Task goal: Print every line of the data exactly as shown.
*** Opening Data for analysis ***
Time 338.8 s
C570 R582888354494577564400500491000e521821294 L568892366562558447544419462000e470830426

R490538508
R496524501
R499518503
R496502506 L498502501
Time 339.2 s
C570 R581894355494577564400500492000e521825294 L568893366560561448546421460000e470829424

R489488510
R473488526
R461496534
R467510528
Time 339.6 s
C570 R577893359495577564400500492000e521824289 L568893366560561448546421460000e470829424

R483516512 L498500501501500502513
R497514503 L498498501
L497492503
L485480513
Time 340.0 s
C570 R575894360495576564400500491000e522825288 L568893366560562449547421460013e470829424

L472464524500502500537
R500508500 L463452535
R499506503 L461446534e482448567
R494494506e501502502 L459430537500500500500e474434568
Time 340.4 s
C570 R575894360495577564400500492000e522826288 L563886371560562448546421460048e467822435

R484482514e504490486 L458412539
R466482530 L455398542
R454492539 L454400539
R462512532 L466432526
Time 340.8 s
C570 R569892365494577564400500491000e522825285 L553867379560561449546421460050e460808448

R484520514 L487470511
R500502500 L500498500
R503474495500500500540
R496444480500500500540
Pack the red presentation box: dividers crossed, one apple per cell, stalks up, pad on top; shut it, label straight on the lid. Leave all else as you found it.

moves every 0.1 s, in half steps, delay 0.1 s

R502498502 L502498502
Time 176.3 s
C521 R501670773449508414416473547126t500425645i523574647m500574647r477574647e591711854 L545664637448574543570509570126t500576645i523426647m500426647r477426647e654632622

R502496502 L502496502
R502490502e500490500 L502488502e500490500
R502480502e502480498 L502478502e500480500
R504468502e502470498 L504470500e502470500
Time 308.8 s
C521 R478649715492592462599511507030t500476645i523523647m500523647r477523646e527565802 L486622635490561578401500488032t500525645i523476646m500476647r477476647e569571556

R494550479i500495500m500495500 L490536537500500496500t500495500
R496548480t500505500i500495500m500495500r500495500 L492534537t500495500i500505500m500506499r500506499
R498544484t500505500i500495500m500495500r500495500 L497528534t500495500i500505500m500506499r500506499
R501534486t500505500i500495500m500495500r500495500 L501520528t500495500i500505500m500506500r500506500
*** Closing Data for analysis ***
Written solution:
Time 338.8 s
C570 R582888354494577564400500491000e521821294 L568892366562558447544419462000e470830426

R490538508
R496524501
R499518503
R496502506 L498502501
Time 339.2 s
C570 R581894355494577564400500492000e521825294 L568893366560561448546421460000e470829424

R489488510
R473488526
R461496534
R467510528
Time 339.6 s
C570 R577893359495577564400500492000e521824289 L568893366560561448546421460000e470829424

R483516512 L498500501501500502513
R497514503 L498498501
L497492503
L485480513
Time 340.0 s
C570 R575894360495576564400500491000e522825288 L568893366560562449547421460013e470829424

L472464524500502500537
R500508500 L463452535
R499506503 L461446534e482448567
R494494506e501502502 L459430537500500500500e474434568
Time 340.4 s
C570 R575894360495577564400500492000e522826288 L563886371560562448546421460048e467822435

R484482514e504490486 L458412539
R466482530 L455398542
R454492539 L454400539
R462512532 L466432526
Time 340.8 s
C570 R569892365494577564400500491000e522825285 L553867379560561449546421460050e460808448

R484520514 L487470511
R500502500 L500498500
R503474495500500500540
R496444480500500500540
Pack the red presentation box: dividers crossed, one apple per cell, stalks up, pad on top; shut it, label straight on the lid. Leave all else as you found it.

moves every 0.1 s, in half steps, delay 0.1 s

R502498502 L502498502
Time 176.3 s
C521 R501670773449508414416473547126t500425645i523574647m500574647r477574647e591711854 L545664637448574543570509570126t500576645i523426647m500426647r477426647e654632622

R502496502 L502496502
R502490502e500490500 L502488502e500490500
R502480502e502480498 L502478502e500480500
R504468502e502470498 L504470500e502470500
Time 308.8 s
C521 R478649715492592462599511507030t500476645i523523647m500523647r477523646e527565802 L486622635490561578401500488032t500525645i523476646m500476647r477476647e569571556

R494550479i500495500m500495500 L490536537500500496500t500495500
R496548480t500505500i500495500m500495500r500495500 L492534537t500495500i500505500m500506499r500506499
R498544484t500505500i500495500m500495500r500495500 L497528534t500495500i500505500m500506499r500506499
R501534486t500505500i500495500m500495500r500495500 L501520528t500495500i500505500m500506500r500506500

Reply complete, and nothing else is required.